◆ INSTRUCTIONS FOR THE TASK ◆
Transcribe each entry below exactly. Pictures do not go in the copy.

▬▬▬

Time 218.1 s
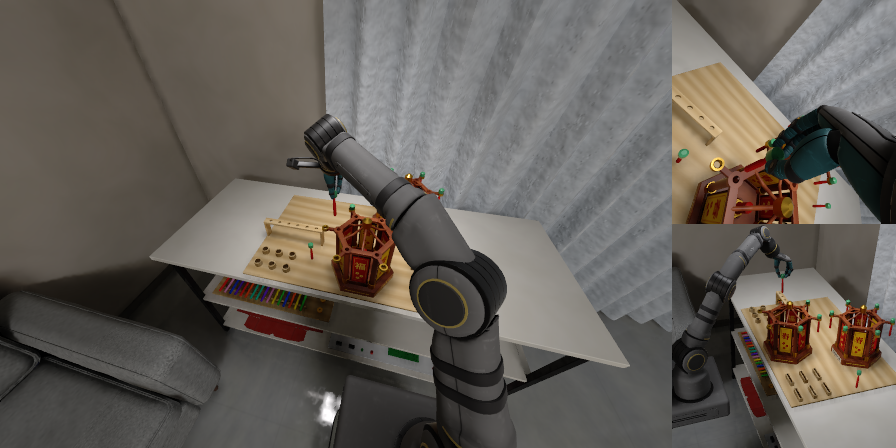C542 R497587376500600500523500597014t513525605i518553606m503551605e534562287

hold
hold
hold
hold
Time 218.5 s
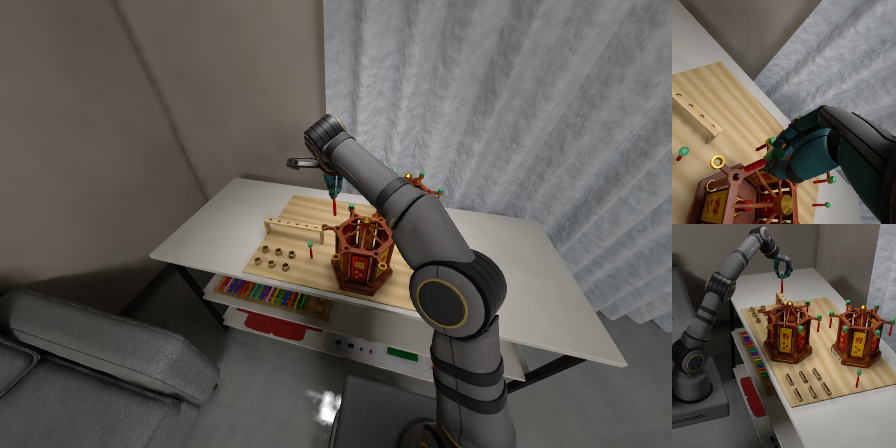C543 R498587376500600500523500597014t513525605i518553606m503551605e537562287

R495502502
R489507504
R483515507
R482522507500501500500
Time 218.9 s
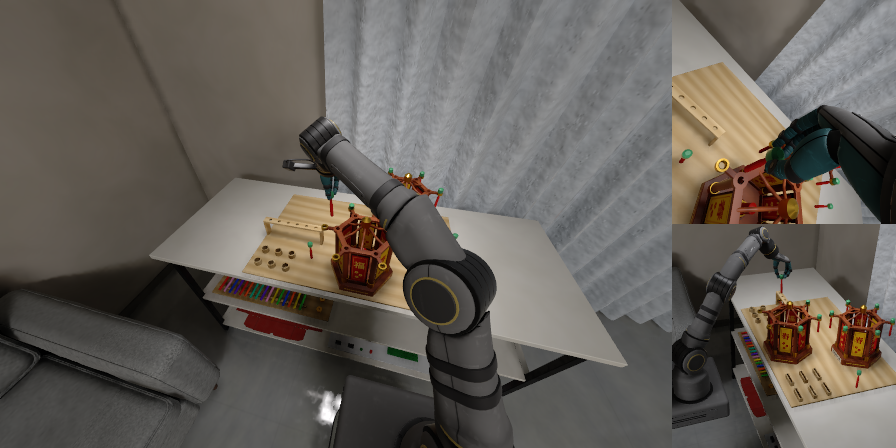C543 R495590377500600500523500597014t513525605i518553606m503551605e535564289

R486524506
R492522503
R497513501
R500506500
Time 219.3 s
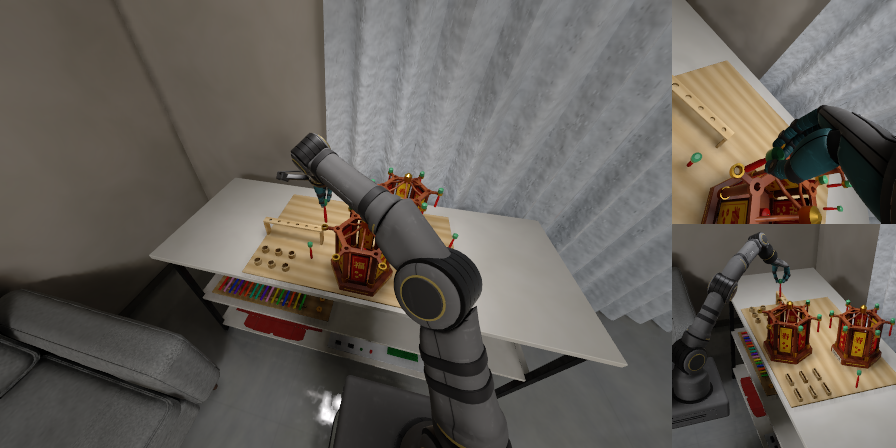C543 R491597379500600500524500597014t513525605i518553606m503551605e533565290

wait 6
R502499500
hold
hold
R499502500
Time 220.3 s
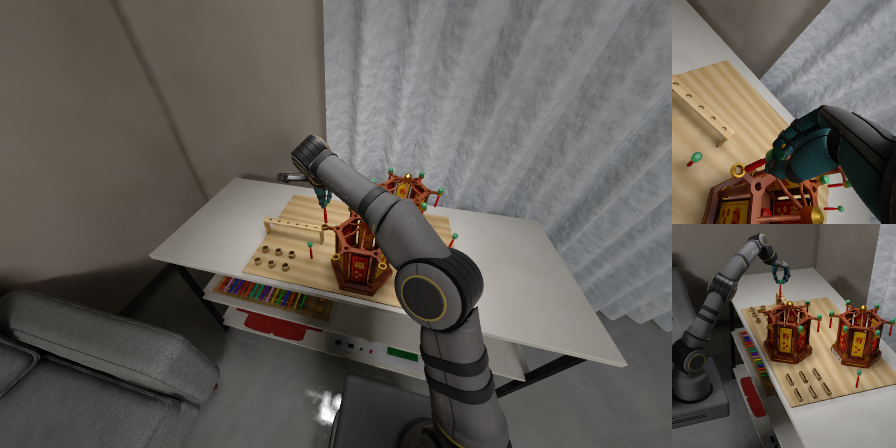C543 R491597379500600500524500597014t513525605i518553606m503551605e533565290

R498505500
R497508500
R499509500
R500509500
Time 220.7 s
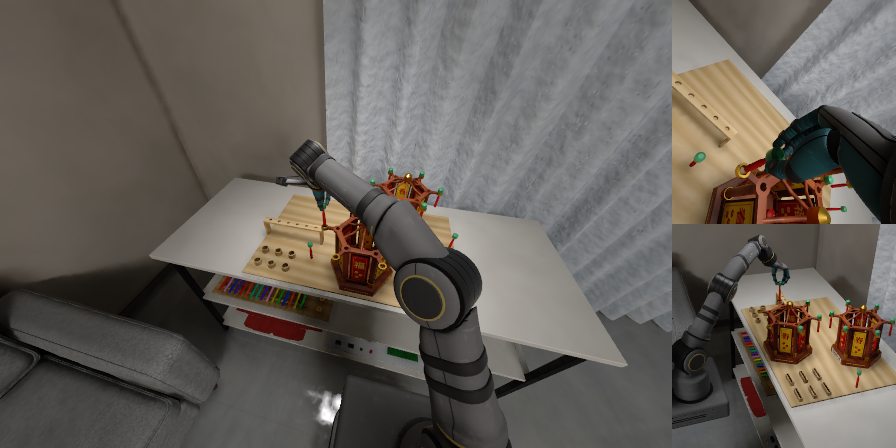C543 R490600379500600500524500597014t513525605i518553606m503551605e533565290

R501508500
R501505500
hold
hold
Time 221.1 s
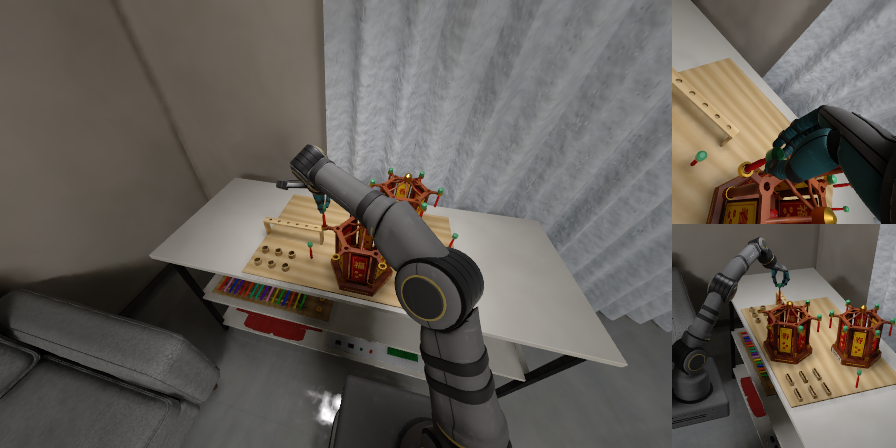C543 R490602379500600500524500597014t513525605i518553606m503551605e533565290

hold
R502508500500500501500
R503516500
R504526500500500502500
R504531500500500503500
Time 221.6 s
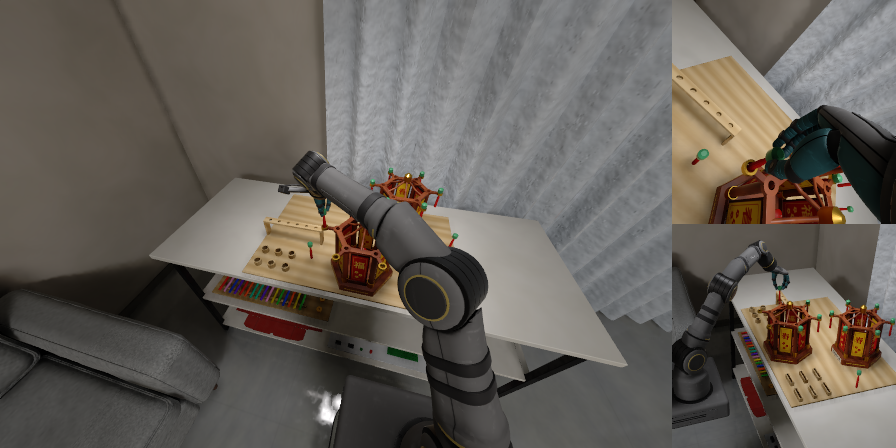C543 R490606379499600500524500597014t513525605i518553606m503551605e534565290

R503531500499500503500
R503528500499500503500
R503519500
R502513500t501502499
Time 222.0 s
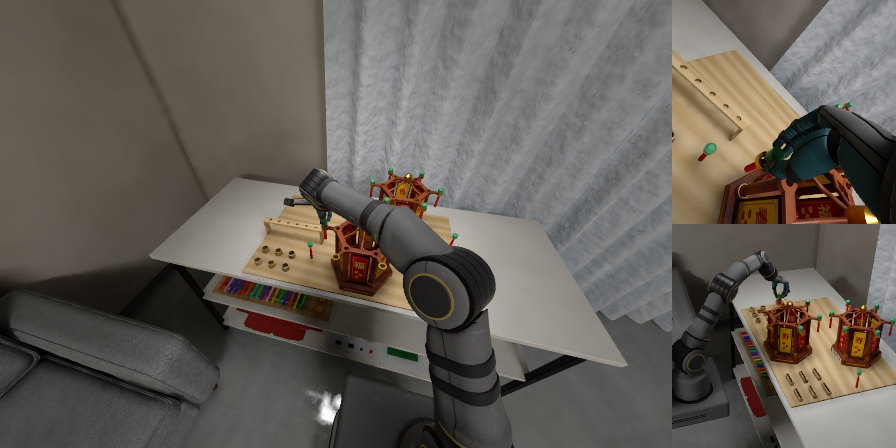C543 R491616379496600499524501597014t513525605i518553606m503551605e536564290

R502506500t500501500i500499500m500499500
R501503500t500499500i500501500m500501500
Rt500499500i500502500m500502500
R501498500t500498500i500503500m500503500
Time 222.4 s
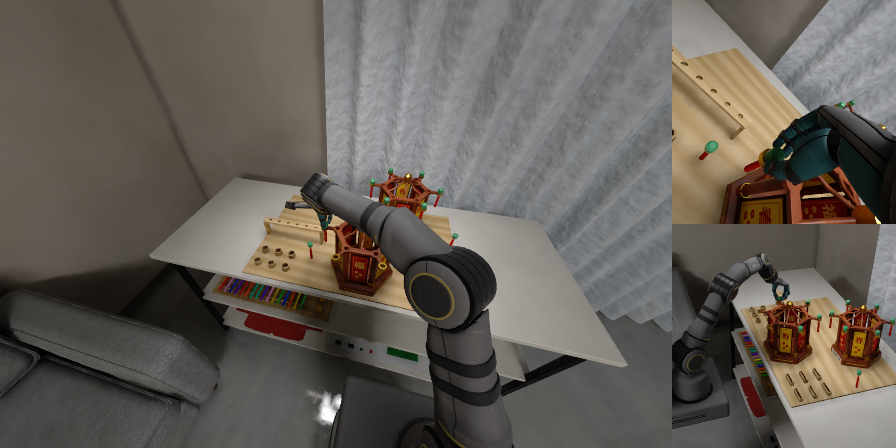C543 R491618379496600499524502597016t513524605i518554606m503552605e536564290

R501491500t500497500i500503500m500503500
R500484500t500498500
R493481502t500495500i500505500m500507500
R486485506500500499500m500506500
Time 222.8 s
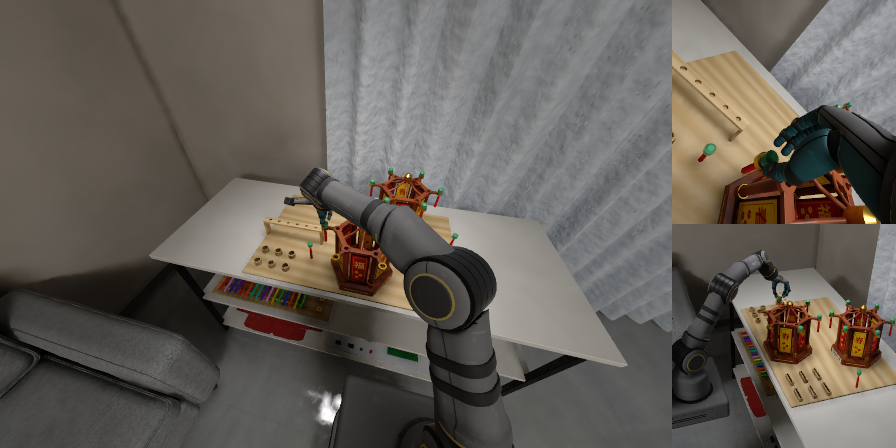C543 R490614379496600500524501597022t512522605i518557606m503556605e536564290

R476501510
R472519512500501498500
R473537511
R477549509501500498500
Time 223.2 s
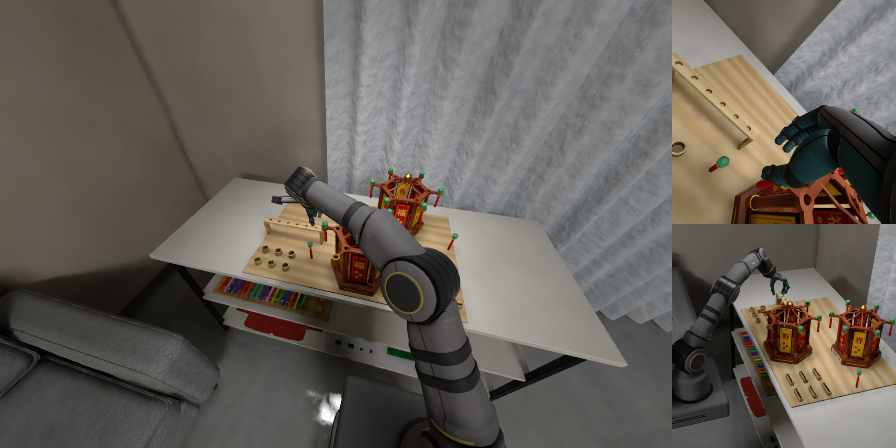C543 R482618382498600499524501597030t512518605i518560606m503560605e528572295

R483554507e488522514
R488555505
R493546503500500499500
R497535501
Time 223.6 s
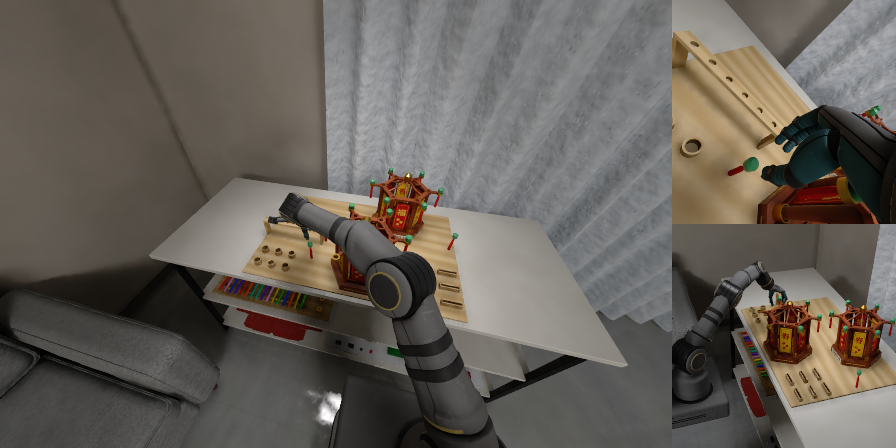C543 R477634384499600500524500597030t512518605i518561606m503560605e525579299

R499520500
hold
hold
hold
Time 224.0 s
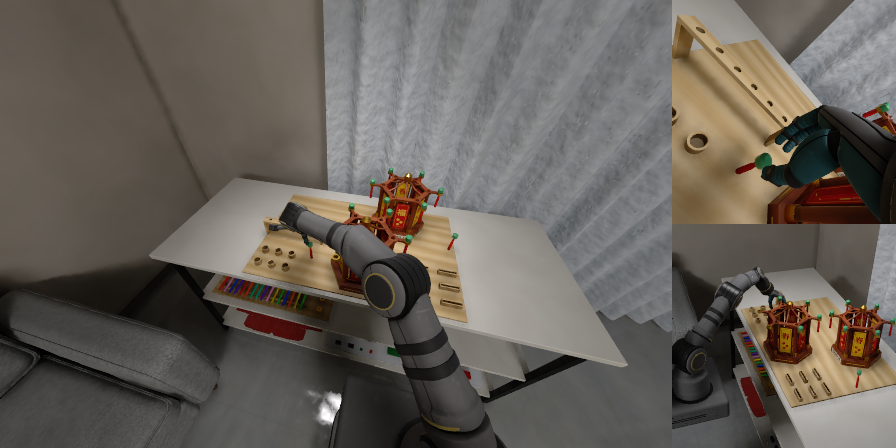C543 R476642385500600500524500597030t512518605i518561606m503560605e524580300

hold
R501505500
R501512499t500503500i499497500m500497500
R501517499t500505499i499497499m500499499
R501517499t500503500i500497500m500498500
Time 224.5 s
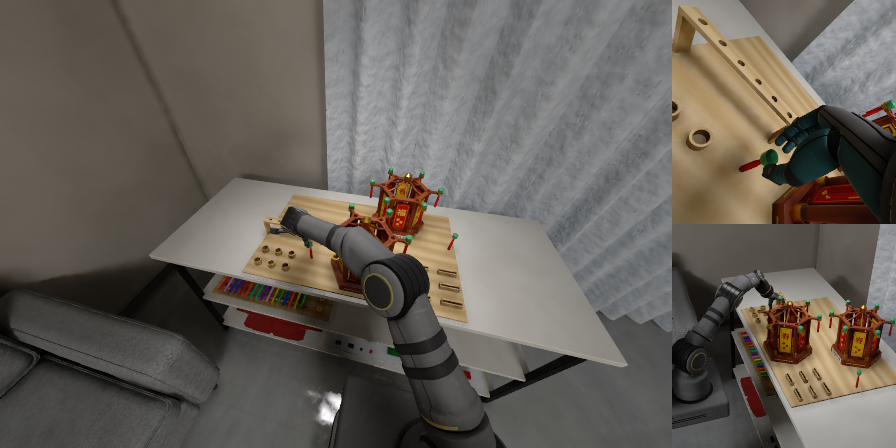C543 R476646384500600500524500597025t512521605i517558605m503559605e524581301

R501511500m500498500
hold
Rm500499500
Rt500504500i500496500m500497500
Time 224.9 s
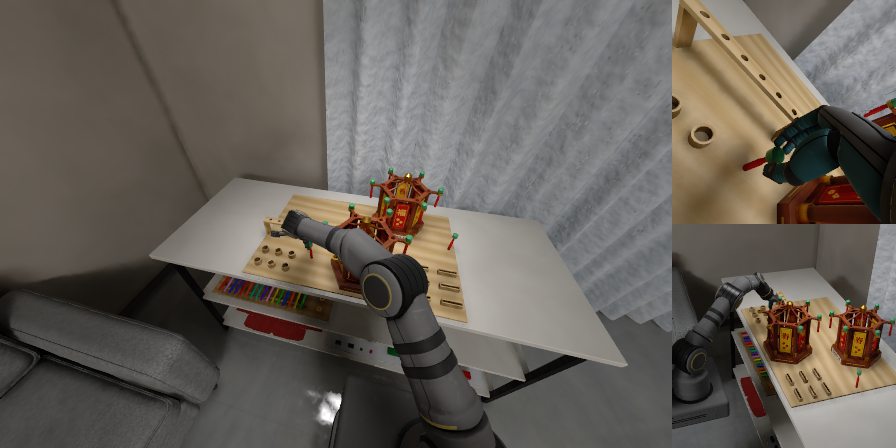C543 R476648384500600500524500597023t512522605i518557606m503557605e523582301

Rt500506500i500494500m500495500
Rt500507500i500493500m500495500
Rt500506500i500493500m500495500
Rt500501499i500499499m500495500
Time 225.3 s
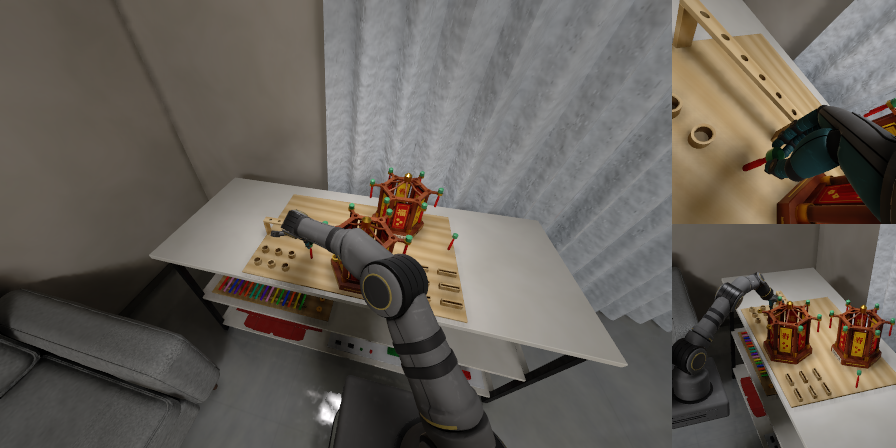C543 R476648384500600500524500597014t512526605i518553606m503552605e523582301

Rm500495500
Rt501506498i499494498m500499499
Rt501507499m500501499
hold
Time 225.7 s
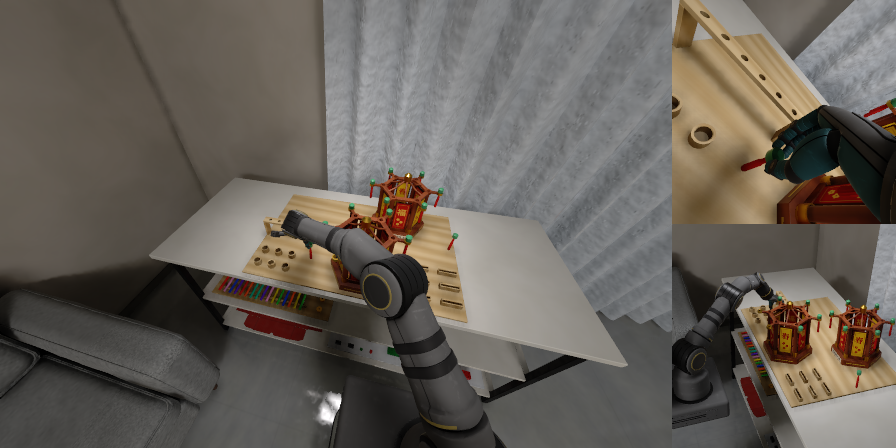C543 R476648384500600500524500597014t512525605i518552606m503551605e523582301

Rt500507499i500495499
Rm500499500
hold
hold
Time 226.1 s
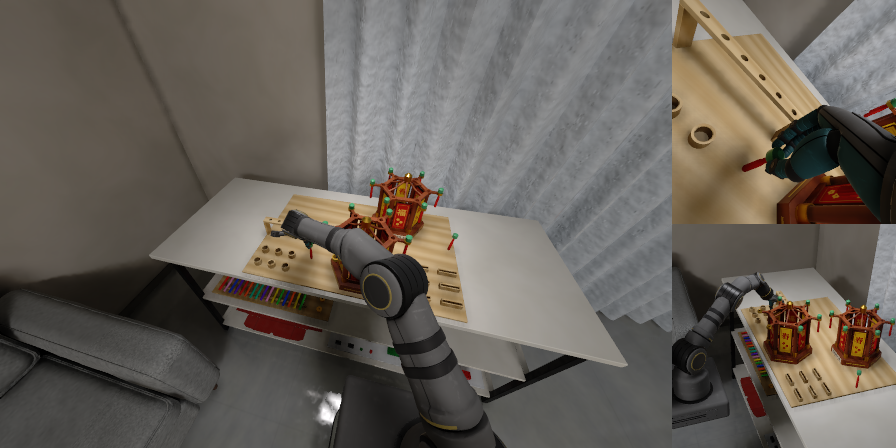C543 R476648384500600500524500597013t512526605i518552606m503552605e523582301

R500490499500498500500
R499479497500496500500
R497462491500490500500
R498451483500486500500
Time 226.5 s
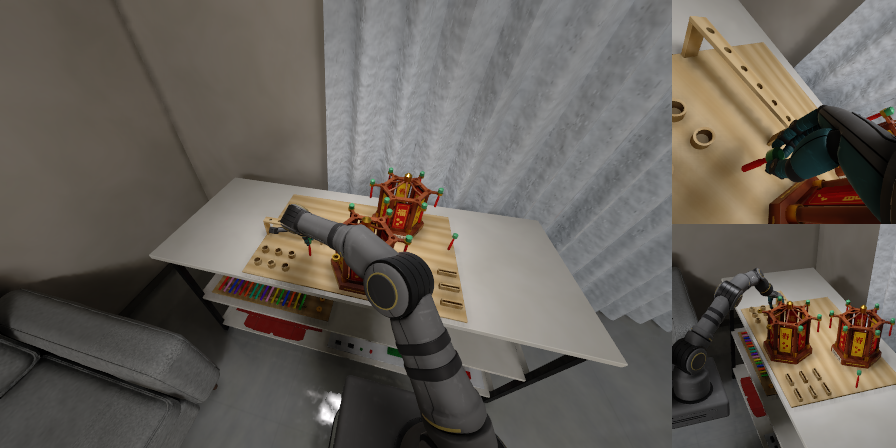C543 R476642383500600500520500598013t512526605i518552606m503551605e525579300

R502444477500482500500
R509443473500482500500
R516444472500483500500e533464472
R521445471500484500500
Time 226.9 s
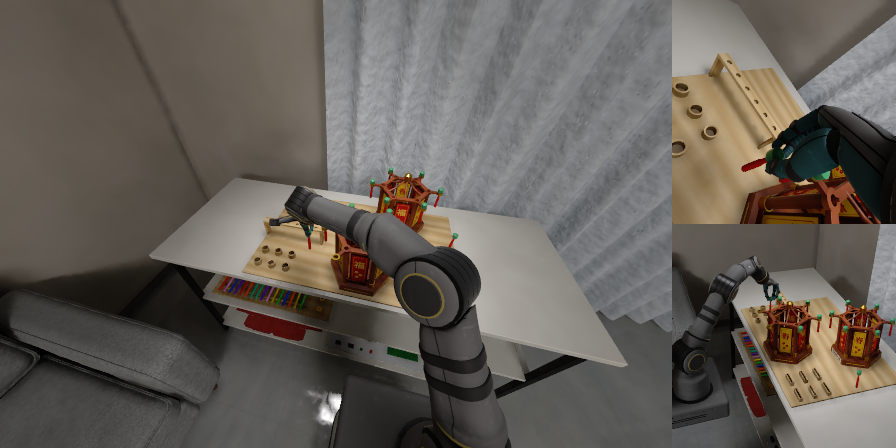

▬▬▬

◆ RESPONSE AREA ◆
Time 218.1 s
C542 R497587376500600500523500597014t513525605i518553606m503551605e534562287

hold
hold
hold
hold
Time 218.5 s
C543 R498587376500600500523500597014t513525605i518553606m503551605e537562287

R495502502
R489507504
R483515507
R482522507500501500500
Time 218.9 s
C543 R495590377500600500523500597014t513525605i518553606m503551605e535564289

R486524506
R492522503
R497513501
R500506500
Time 219.3 s
C543 R491597379500600500524500597014t513525605i518553606m503551605e533565290

wait 6
R502499500
hold
hold
R499502500
Time 220.3 s
C543 R491597379500600500524500597014t513525605i518553606m503551605e533565290

R498505500
R497508500
R499509500
R500509500
Time 220.7 s
C543 R490600379500600500524500597014t513525605i518553606m503551605e533565290

R501508500
R501505500
hold
hold
Time 221.1 s
C543 R490602379500600500524500597014t513525605i518553606m503551605e533565290

hold
R502508500500500501500
R503516500
R504526500500500502500
R504531500500500503500
Time 221.6 s
C543 R490606379499600500524500597014t513525605i518553606m503551605e534565290

R503531500499500503500
R503528500499500503500
R503519500
R502513500t501502499
Time 222.0 s
C543 R491616379496600499524501597014t513525605i518553606m503551605e536564290

R502506500t500501500i500499500m500499500
R501503500t500499500i500501500m500501500
Rt500499500i500502500m500502500
R501498500t500498500i500503500m500503500
Time 222.4 s
C543 R491618379496600499524502597016t513524605i518554606m503552605e536564290

R501491500t500497500i500503500m500503500
R500484500t500498500
R493481502t500495500i500505500m500507500
R486485506500500499500m500506500
Time 222.8 s
C543 R490614379496600500524501597022t512522605i518557606m503556605e536564290

R476501510
R472519512500501498500
R473537511
R477549509501500498500
Time 223.2 s
C543 R482618382498600499524501597030t512518605i518560606m503560605e528572295

R483554507e488522514
R488555505
R493546503500500499500
R497535501
Time 223.6 s
C543 R477634384499600500524500597030t512518605i518561606m503560605e525579299

R499520500
hold
hold
hold
Time 224.0 s
C543 R476642385500600500524500597030t512518605i518561606m503560605e524580300

hold
R501505500
R501512499t500503500i499497500m500497500
R501517499t500505499i499497499m500499499
R501517499t500503500i500497500m500498500
Time 224.5 s
C543 R476646384500600500524500597025t512521605i517558605m503559605e524581301

R501511500m500498500
hold
Rm500499500
Rt500504500i500496500m500497500
Time 224.9 s
C543 R476648384500600500524500597023t512522605i518557606m503557605e523582301

Rt500506500i500494500m500495500
Rt500507500i500493500m500495500
Rt500506500i500493500m500495500
Rt500501499i500499499m500495500
Time 225.3 s
C543 R476648384500600500524500597014t512526605i518553606m503552605e523582301

Rm500495500
Rt501506498i499494498m500499499
Rt501507499m500501499
hold
Time 225.7 s
C543 R476648384500600500524500597014t512525605i518552606m503551605e523582301

Rt500507499i500495499
Rm500499500
hold
hold
Time 226.1 s
C543 R476648384500600500524500597013t512526605i518552606m503552605e523582301

R500490499500498500500
R499479497500496500500
R497462491500490500500
R498451483500486500500
Time 226.5 s
C543 R476642383500600500520500598013t512526605i518552606m503551605e525579300

R502444477500482500500
R509443473500482500500
R516444472500483500500e533464472
R521445471500484500500
Time 226.9 s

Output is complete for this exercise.